Discover Louise Bourgeois’s paintings as part of the Belvedere’s three-hundred-year jubilee. The Belvedere dedicates a major solo exhibition to an artist who, like virtually no other, has shaped the art of today.

Presented in the Baroque galleries of the Lower Belvedere, Louise Bourgeois’s paintings from the 1940s are placed in dialogue with a selection of sculptures, installations, drawings, and prints from all periods of her storied career.

Louise Bourgeois, Untitled, 1947
Photo: Christopher Burke, © The Easton Foundation / Bildrecht, Vienna 2023
Collection Crystal Bridges Museum of American Art, Bentonville, Arkansas

Louise Bourgeois, Arch of Hysteria, 1993
Photo: Christopher Burke, © The Easton Foundation / Bildrecht, Vienna 2023

In an oeuvre which covered a wide range of formal and material experimentation, Bourgeois succeeded in expressing contradictory impulses and binary oppositions—figuration and abstraction, male and female, conscious and unconscious—within a single work.
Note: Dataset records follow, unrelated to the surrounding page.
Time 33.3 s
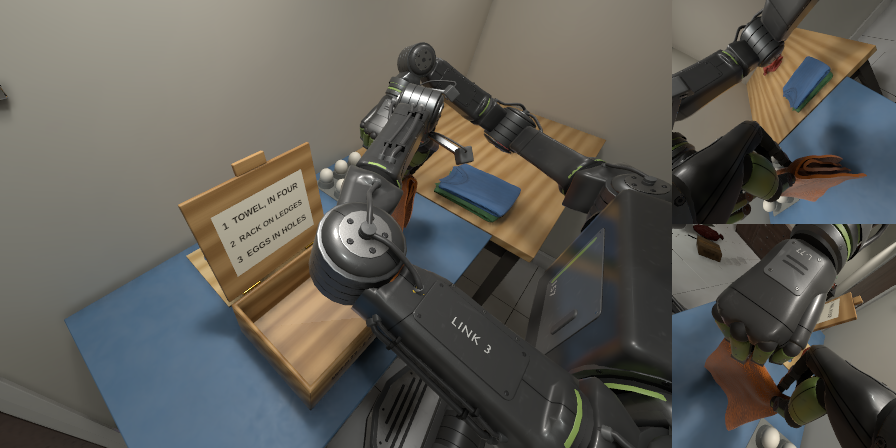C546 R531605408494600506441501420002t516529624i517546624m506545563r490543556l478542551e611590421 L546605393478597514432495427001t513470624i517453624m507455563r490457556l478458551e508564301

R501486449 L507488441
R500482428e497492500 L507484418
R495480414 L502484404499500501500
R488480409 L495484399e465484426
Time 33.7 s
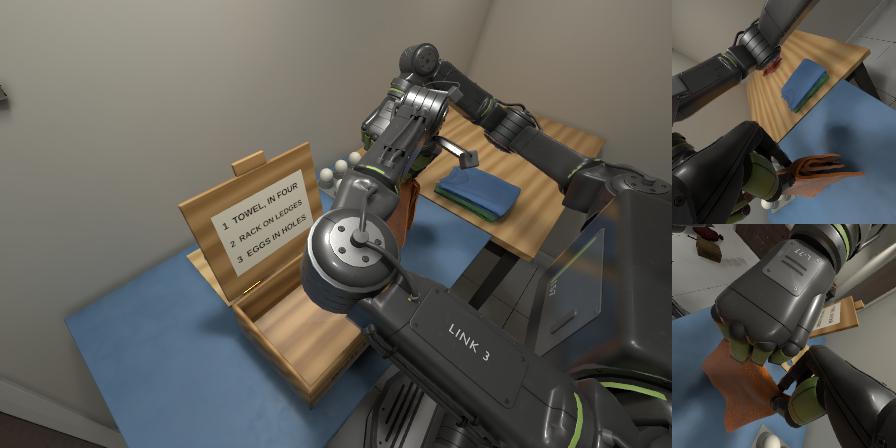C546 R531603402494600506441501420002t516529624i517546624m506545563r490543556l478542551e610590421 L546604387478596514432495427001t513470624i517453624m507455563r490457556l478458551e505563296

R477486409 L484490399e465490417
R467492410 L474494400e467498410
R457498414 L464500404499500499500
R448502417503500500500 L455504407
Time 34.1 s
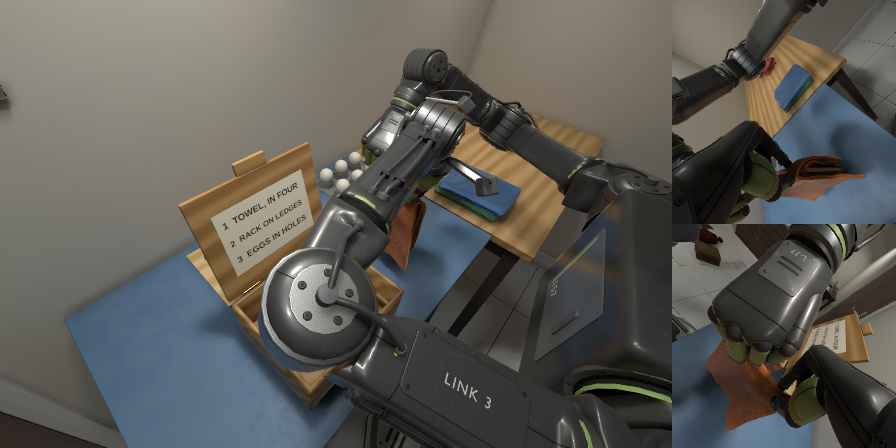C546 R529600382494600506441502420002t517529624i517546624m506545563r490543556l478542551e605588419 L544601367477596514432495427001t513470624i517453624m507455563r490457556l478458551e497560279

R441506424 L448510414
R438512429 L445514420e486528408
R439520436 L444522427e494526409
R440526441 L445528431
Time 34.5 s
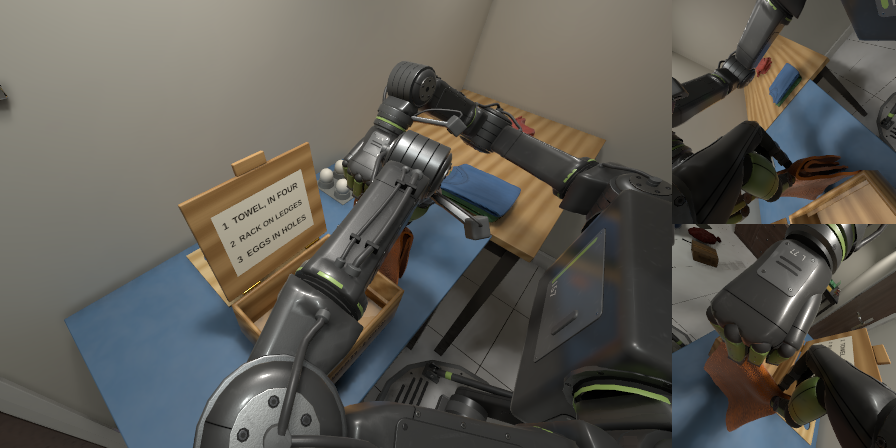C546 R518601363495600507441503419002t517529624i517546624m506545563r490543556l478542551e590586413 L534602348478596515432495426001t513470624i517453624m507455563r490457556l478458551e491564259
By the 1990s, she had won global renown for her artistic achievements, becoming famous for her monumental spider sculptures and room-sized Cells. But it was in her oil paintings made between 1938 and 1949 that the French-American artist first developed the formal vocabulary and defined the thematic concerns that she would continue to explore over the following seven decades.

The exhibition represents the first time these paintings will be exhibited as a body of work in Europe, and it is the first major exhibition of Bourgeois’s work in Vienna in a generation. It is open until January 28 2024.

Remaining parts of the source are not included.